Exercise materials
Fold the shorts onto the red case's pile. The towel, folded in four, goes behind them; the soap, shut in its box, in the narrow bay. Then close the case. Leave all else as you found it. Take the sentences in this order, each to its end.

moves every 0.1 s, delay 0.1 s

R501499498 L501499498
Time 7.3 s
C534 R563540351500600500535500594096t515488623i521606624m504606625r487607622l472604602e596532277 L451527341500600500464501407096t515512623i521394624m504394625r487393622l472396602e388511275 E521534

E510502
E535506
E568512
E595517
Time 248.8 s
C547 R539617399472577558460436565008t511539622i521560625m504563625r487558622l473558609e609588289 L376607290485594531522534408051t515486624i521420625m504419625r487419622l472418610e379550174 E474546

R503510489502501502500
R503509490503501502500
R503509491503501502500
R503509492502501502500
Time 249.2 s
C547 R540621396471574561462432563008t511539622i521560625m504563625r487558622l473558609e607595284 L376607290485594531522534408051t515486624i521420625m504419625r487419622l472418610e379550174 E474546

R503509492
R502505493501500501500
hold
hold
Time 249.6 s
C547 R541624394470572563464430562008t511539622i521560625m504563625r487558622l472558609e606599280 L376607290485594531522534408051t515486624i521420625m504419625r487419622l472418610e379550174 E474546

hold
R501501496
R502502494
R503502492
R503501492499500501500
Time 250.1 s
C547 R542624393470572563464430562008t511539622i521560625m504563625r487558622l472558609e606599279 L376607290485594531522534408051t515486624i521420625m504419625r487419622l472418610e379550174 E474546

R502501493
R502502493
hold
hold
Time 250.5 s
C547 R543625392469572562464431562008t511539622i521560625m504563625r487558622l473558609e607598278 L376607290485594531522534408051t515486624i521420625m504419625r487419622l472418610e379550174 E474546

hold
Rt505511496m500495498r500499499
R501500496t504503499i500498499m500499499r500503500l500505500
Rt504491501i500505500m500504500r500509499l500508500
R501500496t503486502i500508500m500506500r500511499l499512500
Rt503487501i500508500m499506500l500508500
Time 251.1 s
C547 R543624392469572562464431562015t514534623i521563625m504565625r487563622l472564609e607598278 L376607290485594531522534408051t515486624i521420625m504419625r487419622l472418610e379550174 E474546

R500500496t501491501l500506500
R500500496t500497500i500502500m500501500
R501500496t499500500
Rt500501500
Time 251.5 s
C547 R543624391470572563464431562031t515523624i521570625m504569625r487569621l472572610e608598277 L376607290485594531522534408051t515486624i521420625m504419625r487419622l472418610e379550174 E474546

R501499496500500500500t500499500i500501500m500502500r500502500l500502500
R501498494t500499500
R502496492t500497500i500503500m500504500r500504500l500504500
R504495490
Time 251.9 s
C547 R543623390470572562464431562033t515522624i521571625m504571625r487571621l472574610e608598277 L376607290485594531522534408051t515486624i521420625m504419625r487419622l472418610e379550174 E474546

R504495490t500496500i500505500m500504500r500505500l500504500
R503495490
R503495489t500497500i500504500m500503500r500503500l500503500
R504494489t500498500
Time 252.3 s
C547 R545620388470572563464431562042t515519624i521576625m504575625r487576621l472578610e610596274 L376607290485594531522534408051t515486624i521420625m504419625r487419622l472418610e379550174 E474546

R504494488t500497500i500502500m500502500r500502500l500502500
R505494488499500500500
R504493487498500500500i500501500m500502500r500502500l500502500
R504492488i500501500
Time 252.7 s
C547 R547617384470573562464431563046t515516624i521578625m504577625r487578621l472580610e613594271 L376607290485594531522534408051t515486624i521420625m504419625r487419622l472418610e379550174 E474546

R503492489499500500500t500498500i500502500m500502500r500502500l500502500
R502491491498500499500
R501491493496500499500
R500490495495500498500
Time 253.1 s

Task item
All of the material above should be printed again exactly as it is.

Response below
Fold the shorts onto the red case's pile. The towel, folded in four, goes behind them; the soap, shut in its box, in the narrow bay. Then close the case. Leave all else as you found it. Take the sentences in this order, each to its end.

moves every 0.1 s, delay 0.1 s

R501499498 L501499498
Time 7.3 s
C534 R563540351500600500535500594096t515488623i521606624m504606625r487607622l472604602e596532277 L451527341500600500464501407096t515512623i521394624m504394625r487393622l472396602e388511275 E521534

E510502
E535506
E568512
E595517
Time 248.8 s
C547 R539617399472577558460436565008t511539622i521560625m504563625r487558622l473558609e609588289 L376607290485594531522534408051t515486624i521420625m504419625r487419622l472418610e379550174 E474546

R503510489502501502500
R503509490503501502500
R503509491503501502500
R503509492502501502500
Time 249.2 s
C547 R540621396471574561462432563008t511539622i521560625m504563625r487558622l473558609e607595284 L376607290485594531522534408051t515486624i521420625m504419625r487419622l472418610e379550174 E474546

R503509492
R502505493501500501500
hold
hold
Time 249.6 s
C547 R541624394470572563464430562008t511539622i521560625m504563625r487558622l472558609e606599280 L376607290485594531522534408051t515486624i521420625m504419625r487419622l472418610e379550174 E474546

hold
R501501496
R502502494
R503502492
R503501492499500501500
Time 250.1 s
C547 R542624393470572563464430562008t511539622i521560625m504563625r487558622l472558609e606599279 L376607290485594531522534408051t515486624i521420625m504419625r487419622l472418610e379550174 E474546

R502501493
R502502493
hold
hold
Time 250.5 s
C547 R543625392469572562464431562008t511539622i521560625m504563625r487558622l473558609e607598278 L376607290485594531522534408051t515486624i521420625m504419625r487419622l472418610e379550174 E474546

hold
Rt505511496m500495498r500499499
R501500496t504503499i500498499m500499499r500503500l500505500
Rt504491501i500505500m500504500r500509499l500508500
R501500496t503486502i500508500m500506500r500511499l499512500
Rt503487501i500508500m499506500l500508500
Time 251.1 s
C547 R543624392469572562464431562015t514534623i521563625m504565625r487563622l472564609e607598278 L376607290485594531522534408051t515486624i521420625m504419625r487419622l472418610e379550174 E474546

R500500496t501491501l500506500
R500500496t500497500i500502500m500501500
R501500496t499500500
Rt500501500
Time 251.5 s
C547 R543624391470572563464431562031t515523624i521570625m504569625r487569621l472572610e608598277 L376607290485594531522534408051t515486624i521420625m504419625r487419622l472418610e379550174 E474546

R501499496500500500500t500499500i500501500m500502500r500502500l500502500
R501498494t500499500
R502496492t500497500i500503500m500504500r500504500l500504500
R504495490
Time 251.9 s
C547 R543623390470572562464431562033t515522624i521571625m504571625r487571621l472574610e608598277 L376607290485594531522534408051t515486624i521420625m504419625r487419622l472418610e379550174 E474546

R504495490t500496500i500505500m500504500r500505500l500504500
R503495490
R503495489t500497500i500504500m500503500r500503500l500503500
R504494489t500498500
Time 252.3 s
C547 R545620388470572563464431562042t515519624i521576625m504575625r487576621l472578610e610596274 L376607290485594531522534408051t515486624i521420625m504419625r487419622l472418610e379550174 E474546

R504494488t500497500i500502500m500502500r500502500l500502500
R505494488499500500500
R504493487498500500500i500501500m500502500r500502500l500502500
R504492488i500501500
Time 252.7 s
C547 R547617384470573562464431563046t515516624i521578625m504577625r487578621l472580610e613594271 L376607290485594531522534408051t515486624i521420625m504419625r487419622l472418610e379550174 E474546

R503492489499500500500t500498500i500502500m500502500r500502500l500502500
R502491491498500499500
R501491493496500499500
R500490495495500498500
Time 253.1 s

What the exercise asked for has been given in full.